治前证,顽痰凝结之甚者,非其证大实不可轻投。其方,即前方加甘遂末二钱,将他药煎好,调药汤中服。
凡用甘遂,宜为末,水送服。或用其末,调药汤中服。若入汤剂煎服,必然吐出。又凡药中有甘遂,不可连日服之,必隔两三日方可再服,不然亦多吐出。又其性与甘草相反,用者须切记。
按:甘遂性猛烈走窜,后世本草,称其以攻决为用,为下水之圣药。痰亦水也,故其行痰之力,亦百倍于他药。曾治一少年癫狂,医者投以大黄六两,连服两剂,大便不泻。后愚诊视,为开此方,惟甘遂改用三钱。病家谓,从前服如许大黄,未见行动,今方中只用大黄两许,岂能效乎?愚曰:但服,无虑也。服后,大便连泻七八次,降下痰涎若干,癫狂顿愈。见者以为奇异,彼盖不知甘遂三钱之力,远胜于大黄六两之力也。
痰脉多滑,然非顽痰也。愚治此证甚多。凡癫狂之剧者,脉多瘀塞,甚或六脉皆不见,用开痰药通之,其脉方出,以是知顽痰之能闭脉也。
神明之功用,原心与脑相辅而成。愚于资生汤(在第一卷)、定心汤(在第二卷)后曾发明之。癫狂之证,乃痰火上泛,瘀塞其心与脑相连窍络,以致心脑不通,神明皆乱。故方中重用赭石,借其重坠之力,摄引痰火下行,俾窍络之塞者皆通,则心与脑能相助为理,神明自复其旧也。是以愚治此证之剧者,赭石恒有用至四两者,且又能镇甘遂使之专于下行,不至作呕吐也。
癫者,性情颠倒,失其是非之明。狂者,无所畏惧,妄为妄言,甚或见闻皆妄。
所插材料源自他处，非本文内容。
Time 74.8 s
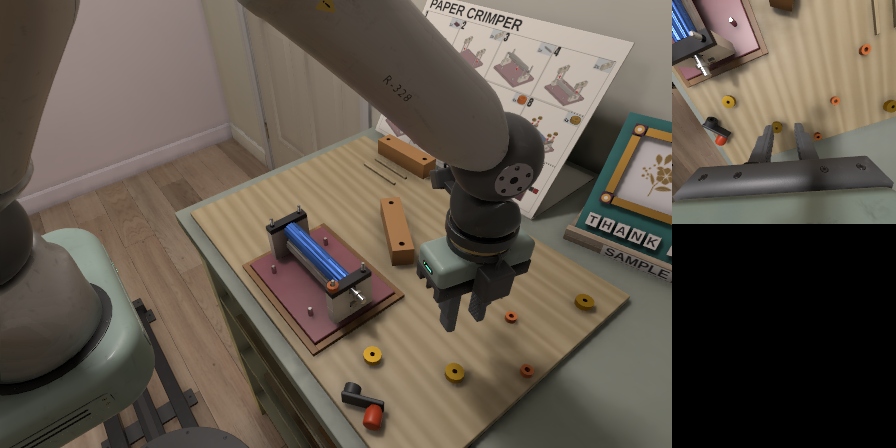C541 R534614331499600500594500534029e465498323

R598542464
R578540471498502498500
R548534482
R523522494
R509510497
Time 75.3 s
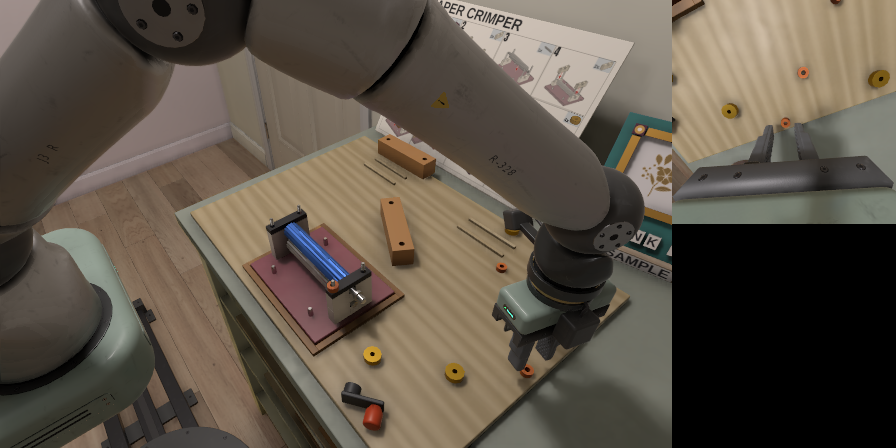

大抵此证初起,先微露癫意,继则发狂。狂久不愈,又渐成癫,甚或知觉全无。盖此证,由于忧思过度,心气结而不散,痰涎亦即随之凝结。又加以思虑过则心血耗,而暗生内热。痰经热炼,而胶黏益甚,热为痰锢,而消解无从。于是痰火充溢,将心与脑相通之窍络,尽皆瘀塞,是以其神明淆乱也。其初微露癫意者,痰火犹不甚剧也,迨痰火积而益盛,则发狂矣。是以狂之甚者,用药下其痰,恒作红色,痰而至于红,其热可知。迨病久,则所瘀之痰,皆变为顽痰。其神明淆乱之极,又渐至无所知觉而变为癫证。且其知觉欲无,从前之忧思必减,其内热亦即渐消,而无火以助其狂,此又所以变为癫也。然其初由癫而狂易治,其后由狂而癫难治。故此证,若延至三四年者,治愈者甚少。
西人于癫狂之证,专责之脑气筋,谓人之脑中神明病久,而累及脑气筋,以致脑气筋失其常司,其性情动作,皆颠倒狂乱。是以西人外治之法,将病者先薙其发,以猪脬装冰置其头巅,脑中之炎热藉此可消,脑气筋之病者,因此可愈矣。
按:脑气筋亦名脑髓神经,其在脊者名脊髓神经,共四十三对,每一对一主知觉,一主运动,散布于全体之内外,以司全体之知觉运动,为其本源在脑故可统称脑气筋,亦可统曰脑髓神经。
人之神明,原在心与脑两处。金正希曰:人见一物必留一影于脑中,小儿善忘者,脑髓未满也,老人健忘者,脑髓渐空也。汪讱庵释之曰:凡人追忆往事,恒闭目上瞪,凝神于脑,是影留于脑之明征。由斯观之,是脑原主追忆往事也。其人或有思慕不遂,而劳神想象,或因从前作事差误,而痛自懊憹,则可伤脑中之神。若因研究理解工夫太过,或有将来难处之事,而思患预防,踌躇太过,苦心思索,则多伤心中之神。究之,心与脑,原彻上彻下,共为神明之府。一处神明伤,则两处神俱伤。脑中之神明伤,可累及脑气筋。心中之神明伤,亦可累及脑气筋。且脑气筋伤,可使神明颠倒狂乱,心有所伤,亦可使神明颠倒狂乱也。曾治一少妇癫狂,强灌以药,不能下咽。遂俾以朴硝代盐,每饭食之,病人不知,月余而愈。诚以朴硝咸寒属水,为心脏对宫之药,以水胜火,以寒胜热,能使心中之火热消解无余,心中之神明,自得其养,非仅取朴硝之能开痰也。